Histórias do Alvito
ORÁCULO
O maior amigo que tive nesta vida e nas próximas (se existirem), chamava-se João Baptista. Era multi-talentoso. Falava um inglês sem jaça. Driblava, centrava e chutava forte com os dois pés. Criativo que só, imitava vozes, fazia personagens, provocava diálogos absurdos, segundo ele: – Só para criar uma polêmica. Uma inteligência absurda que disfarçava com bom humor.
Mas não era só isso. João era poeta, dos bons. Um dos seus poemas, que ele desprezava como “obra de juventude”, continha versos que nunca olvidei:
“O esmero,
com o qual,
lapidou-se
Um véu de primavera
Palpita nalguma
Sombria prateleira
Sebos do centro”
Foi dedicado a uma moça de pele alva e cabelos negros que ele tratava pelo nome imaginário de Natasha.
Pois às vezes fazemos tudo certo (assim achamos) e nada dá certo.
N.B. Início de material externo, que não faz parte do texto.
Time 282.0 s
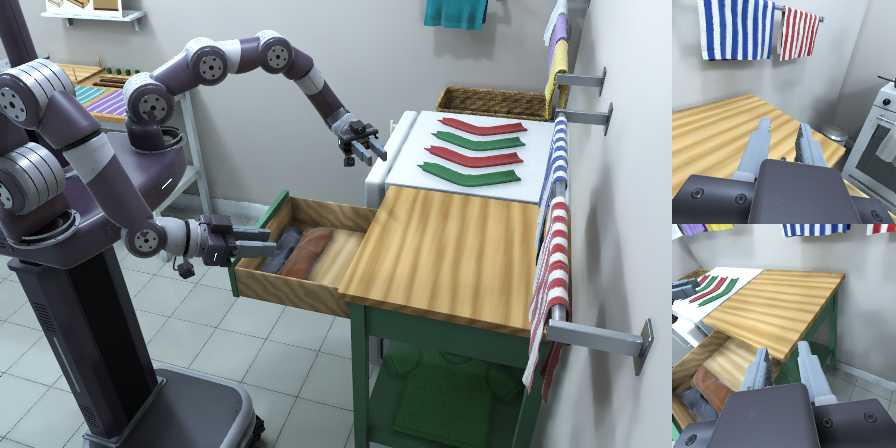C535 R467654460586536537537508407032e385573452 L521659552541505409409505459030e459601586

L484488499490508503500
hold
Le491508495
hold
De forma contundente, espetacular, inesquecível.
Aí você entra no avião, coloca os fones e aperta o botão para a sua melhor playlist de rock’n’roll. É nessa hora que os deuses enviam um oráculo tão perfeito que é cantado por uma banda com o nome de Os pássaros (The Byrds):
To everything (turn, turn, turn)
There is a season (turn, turn, turn)
And a time to every purpose, under heaven
A time to be born, a time to die
A time to plant, a time to reap
A time to kill, a time to heal
A time to laugh, a time to weep
To everything (turn, turn, turn)
There is a season (turn, turn, turn)
And a time to every purpose, under heaven
A time to build up, a time to break down
A time to dance, a time to mourn
A time to cast away stones, a time to gather stones together
To everything (turn, turn, turn)
There is a season (turn, turn, turn)
And a time to every purpose, under heaven
A time of love, a time of hate
A time of war, a time of peace
A time you may embrace, a time to refrain from embracing
To everything (turn, turn, turn)
There is a season (turn, turn, turn)
And a time to every purpose, under heaven
A time to gain, a time to lose
A time to rend, a time to sew
A time for love, a time for hate
A time for peace, I swear it’s not too late
Para tudo (mude! mude! mude!)
Há uma estação
E um tempo para cada propósito, debaixo do céu
Um tempo para nascer, um tempo para morrer
Um tempo para plantar, um tempo para colher
Um tempo para matar, um tempo para curar
Um tempo para rir, um tempo para chorar
Para tudo (mude! mude! mude!)
Há uma estação (mude! mude! mude!)
E um tempo para cada propósito debaixo do céu
Um tempo para construir, um tempo para demolir
Um tempo para dançar, um tempo para o luto
Um tempo para arremessar pedras, outro para juntá-las
Um tempo de amor, um tempo de ódio
Um tempo de guerra, um tempo de paz
Um tempo para ser abraçado, outro para ser evitado
Para tudo (mude! mude! mude!)
Há uma estação
E um tempo para cada propósito, debaixo do céu
Um tempo de ganhar, um tempo de perder
Um tempo para o amor , um tempo para o ódio
Um tempo para a paz, eu juro que não é muito tarde
Se a vida não para nunca, como diz Riobaldo, sigamos em frente, para uma nova estação de paz. E, quem sabe, amor. Mais cedo ou mais tarde, com ou sem véu, a primavera vem.